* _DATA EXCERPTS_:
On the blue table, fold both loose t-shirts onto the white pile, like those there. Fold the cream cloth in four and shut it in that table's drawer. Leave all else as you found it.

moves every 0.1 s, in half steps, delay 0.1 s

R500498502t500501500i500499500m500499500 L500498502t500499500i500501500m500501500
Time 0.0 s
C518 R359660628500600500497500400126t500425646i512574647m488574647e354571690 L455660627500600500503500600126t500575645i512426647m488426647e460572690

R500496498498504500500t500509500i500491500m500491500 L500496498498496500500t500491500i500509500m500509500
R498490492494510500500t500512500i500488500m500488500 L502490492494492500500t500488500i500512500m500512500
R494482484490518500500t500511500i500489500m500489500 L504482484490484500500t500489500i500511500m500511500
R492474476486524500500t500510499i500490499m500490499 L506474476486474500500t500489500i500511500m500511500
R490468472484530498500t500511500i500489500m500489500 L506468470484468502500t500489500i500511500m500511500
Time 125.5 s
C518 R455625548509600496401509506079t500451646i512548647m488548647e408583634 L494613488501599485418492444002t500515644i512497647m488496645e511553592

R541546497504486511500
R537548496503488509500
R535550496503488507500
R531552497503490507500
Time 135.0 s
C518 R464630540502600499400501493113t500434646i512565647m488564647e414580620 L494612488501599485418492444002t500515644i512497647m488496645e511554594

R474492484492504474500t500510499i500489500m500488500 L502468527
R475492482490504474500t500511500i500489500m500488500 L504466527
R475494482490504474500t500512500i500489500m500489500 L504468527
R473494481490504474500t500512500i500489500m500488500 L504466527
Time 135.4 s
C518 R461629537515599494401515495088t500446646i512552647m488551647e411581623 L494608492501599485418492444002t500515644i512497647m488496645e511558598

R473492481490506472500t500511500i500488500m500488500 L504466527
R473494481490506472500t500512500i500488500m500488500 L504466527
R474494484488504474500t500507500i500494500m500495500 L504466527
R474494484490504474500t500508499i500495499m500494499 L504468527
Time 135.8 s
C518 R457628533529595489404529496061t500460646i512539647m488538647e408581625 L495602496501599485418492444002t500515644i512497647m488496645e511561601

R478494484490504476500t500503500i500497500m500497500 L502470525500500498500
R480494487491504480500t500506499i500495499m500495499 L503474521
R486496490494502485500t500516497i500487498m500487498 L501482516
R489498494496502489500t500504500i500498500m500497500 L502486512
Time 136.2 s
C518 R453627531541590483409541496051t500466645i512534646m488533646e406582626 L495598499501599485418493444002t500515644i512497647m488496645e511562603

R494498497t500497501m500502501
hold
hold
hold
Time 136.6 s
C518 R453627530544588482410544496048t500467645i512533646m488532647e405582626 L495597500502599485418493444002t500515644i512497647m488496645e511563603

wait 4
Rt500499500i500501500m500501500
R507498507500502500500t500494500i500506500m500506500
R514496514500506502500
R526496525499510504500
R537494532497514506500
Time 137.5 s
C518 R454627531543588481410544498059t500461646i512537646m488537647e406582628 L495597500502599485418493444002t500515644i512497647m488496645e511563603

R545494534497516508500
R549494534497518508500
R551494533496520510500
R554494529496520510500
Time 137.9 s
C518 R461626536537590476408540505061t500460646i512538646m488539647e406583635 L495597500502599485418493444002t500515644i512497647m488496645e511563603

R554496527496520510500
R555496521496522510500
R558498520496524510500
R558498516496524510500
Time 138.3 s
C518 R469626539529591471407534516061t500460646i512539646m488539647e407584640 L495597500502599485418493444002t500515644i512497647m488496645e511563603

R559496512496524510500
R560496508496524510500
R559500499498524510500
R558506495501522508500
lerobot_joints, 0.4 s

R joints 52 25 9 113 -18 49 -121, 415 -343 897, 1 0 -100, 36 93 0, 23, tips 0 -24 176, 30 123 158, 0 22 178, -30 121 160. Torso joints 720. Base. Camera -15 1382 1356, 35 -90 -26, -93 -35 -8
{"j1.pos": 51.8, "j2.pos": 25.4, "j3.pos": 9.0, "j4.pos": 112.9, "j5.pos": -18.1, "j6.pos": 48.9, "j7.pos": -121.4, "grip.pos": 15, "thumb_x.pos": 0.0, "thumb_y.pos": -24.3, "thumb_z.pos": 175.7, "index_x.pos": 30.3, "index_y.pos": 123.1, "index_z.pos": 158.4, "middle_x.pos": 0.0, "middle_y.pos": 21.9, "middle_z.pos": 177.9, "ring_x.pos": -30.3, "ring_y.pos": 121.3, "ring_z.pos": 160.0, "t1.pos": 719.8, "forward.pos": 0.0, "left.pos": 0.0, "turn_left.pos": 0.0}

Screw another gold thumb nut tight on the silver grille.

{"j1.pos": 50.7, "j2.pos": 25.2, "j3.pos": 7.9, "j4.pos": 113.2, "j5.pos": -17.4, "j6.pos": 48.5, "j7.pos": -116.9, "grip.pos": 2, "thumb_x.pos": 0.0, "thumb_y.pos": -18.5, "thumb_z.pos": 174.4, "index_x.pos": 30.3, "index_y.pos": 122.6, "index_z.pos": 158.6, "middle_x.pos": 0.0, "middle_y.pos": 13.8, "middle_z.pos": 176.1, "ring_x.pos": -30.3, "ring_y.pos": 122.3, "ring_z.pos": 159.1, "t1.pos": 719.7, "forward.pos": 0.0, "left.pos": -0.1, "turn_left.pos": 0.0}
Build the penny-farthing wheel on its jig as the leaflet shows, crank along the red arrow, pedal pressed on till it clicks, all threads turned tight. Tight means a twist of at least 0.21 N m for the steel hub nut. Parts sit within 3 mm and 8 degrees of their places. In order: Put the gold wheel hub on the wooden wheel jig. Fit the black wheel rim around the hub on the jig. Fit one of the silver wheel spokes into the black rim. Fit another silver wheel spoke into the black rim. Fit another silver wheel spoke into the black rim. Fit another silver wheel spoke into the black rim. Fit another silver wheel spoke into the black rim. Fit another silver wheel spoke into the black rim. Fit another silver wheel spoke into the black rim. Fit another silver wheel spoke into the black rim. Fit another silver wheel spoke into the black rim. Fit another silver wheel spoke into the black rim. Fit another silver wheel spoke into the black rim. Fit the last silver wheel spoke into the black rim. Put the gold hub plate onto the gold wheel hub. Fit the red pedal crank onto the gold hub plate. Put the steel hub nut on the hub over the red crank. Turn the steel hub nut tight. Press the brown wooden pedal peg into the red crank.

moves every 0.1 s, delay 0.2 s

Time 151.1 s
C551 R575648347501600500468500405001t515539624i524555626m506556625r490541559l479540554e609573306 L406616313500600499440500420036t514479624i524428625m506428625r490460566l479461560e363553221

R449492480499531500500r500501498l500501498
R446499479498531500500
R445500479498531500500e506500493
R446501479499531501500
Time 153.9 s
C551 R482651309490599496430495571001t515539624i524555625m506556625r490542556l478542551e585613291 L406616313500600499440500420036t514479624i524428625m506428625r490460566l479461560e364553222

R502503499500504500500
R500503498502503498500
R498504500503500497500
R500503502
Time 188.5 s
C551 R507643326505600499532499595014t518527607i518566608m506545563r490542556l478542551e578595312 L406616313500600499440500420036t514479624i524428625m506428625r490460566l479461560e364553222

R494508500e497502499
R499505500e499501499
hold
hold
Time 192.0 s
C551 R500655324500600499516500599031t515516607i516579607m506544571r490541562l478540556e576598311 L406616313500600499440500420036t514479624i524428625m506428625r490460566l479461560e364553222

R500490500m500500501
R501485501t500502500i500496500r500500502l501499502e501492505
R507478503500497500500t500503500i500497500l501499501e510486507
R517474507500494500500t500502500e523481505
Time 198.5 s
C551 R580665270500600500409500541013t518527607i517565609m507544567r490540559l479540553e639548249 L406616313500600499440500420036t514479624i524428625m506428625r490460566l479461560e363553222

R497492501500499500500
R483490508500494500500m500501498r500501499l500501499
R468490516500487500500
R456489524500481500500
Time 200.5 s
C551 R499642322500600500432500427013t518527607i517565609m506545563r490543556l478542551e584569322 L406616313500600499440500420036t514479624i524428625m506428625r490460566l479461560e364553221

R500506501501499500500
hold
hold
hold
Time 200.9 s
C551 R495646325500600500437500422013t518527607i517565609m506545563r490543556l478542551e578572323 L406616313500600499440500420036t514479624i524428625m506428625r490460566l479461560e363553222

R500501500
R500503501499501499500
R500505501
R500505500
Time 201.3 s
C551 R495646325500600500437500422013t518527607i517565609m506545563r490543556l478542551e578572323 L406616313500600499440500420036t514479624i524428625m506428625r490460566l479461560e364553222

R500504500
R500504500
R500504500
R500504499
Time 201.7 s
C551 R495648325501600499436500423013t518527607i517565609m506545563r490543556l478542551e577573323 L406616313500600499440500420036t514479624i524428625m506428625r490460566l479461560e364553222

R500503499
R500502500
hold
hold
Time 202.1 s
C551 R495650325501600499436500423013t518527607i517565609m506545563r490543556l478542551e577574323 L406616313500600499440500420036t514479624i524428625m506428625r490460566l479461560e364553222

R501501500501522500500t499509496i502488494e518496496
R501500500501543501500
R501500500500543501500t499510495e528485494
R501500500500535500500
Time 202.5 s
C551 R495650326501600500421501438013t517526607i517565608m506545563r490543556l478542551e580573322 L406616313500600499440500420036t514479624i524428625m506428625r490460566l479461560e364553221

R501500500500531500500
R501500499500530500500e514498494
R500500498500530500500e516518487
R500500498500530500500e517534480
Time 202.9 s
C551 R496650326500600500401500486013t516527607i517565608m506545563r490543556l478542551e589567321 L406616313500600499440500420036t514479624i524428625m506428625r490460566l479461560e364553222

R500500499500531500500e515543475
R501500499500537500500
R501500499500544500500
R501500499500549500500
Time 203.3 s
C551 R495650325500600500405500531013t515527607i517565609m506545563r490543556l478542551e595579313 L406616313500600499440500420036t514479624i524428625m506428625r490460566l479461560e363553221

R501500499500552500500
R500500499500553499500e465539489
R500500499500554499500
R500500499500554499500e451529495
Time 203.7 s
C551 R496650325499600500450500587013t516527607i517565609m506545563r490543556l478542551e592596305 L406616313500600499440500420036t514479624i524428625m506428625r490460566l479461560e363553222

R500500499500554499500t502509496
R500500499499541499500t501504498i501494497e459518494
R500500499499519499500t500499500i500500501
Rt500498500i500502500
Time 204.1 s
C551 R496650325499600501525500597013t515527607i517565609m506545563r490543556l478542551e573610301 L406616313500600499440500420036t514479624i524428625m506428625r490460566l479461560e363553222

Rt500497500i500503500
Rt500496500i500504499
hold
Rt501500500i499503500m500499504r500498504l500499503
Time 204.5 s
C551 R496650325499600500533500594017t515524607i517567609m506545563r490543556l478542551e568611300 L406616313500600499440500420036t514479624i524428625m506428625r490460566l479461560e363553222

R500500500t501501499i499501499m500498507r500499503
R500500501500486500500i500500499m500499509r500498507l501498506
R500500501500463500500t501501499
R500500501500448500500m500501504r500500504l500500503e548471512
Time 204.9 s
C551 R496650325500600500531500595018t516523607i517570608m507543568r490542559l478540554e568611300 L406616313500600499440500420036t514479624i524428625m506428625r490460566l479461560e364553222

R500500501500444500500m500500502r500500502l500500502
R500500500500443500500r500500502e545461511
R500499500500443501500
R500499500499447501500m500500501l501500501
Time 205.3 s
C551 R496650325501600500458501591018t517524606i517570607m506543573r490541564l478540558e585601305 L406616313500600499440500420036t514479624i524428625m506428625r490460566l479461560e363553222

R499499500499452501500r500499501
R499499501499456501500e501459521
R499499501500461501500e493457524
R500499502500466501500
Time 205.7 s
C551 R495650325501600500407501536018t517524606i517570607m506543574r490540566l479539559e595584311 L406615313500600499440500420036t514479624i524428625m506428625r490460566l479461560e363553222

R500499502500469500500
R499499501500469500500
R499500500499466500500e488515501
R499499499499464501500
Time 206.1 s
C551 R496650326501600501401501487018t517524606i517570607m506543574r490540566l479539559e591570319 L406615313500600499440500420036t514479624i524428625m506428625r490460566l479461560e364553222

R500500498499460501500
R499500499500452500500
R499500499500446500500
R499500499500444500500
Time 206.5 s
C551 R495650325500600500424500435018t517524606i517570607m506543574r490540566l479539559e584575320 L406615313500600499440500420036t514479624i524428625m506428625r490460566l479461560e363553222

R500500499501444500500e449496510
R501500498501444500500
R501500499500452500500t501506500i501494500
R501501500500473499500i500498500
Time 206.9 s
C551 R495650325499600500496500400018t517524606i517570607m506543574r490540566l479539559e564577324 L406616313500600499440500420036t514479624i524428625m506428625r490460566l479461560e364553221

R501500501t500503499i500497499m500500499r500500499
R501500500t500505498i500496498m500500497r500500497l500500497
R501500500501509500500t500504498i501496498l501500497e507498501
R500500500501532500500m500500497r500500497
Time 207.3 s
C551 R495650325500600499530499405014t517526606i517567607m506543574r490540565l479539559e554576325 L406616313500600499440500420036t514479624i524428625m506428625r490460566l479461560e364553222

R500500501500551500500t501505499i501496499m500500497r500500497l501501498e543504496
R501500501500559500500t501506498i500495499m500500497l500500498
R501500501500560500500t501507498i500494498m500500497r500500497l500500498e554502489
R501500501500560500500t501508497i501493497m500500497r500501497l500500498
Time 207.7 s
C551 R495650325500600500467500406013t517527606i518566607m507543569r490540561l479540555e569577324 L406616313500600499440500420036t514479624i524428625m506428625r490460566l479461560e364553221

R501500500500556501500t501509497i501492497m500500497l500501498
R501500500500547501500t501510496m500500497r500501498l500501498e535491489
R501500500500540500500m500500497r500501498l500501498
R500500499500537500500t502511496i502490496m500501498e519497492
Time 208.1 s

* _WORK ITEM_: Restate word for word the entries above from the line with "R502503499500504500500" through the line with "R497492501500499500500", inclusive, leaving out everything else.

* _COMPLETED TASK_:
R502503499500504500500
R500503498502503498500
R498504500503500497500
R500503502
Time 188.5 s
C551 R507643326505600499532499595014t518527607i518566608m506545563r490542556l478542551e578595312 L406616313500600499440500420036t514479624i524428625m506428625r490460566l479461560e364553222

R494508500e497502499
R499505500e499501499
hold
hold
Time 192.0 s
C551 R500655324500600499516500599031t515516607i516579607m506544571r490541562l478540556e576598311 L406616313500600499440500420036t514479624i524428625m506428625r490460566l479461560e364553222

R500490500m500500501
R501485501t500502500i500496500r500500502l501499502e501492505
R507478503500497500500t500503500i500497500l501499501e510486507
R517474507500494500500t500502500e523481505
Time 198.5 s
C551 R580665270500600500409500541013t518527607i517565609m507544567r490540559l479540553e639548249 L406616313500600499440500420036t514479624i524428625m506428625r490460566l479461560e363553222

R497492501500499500500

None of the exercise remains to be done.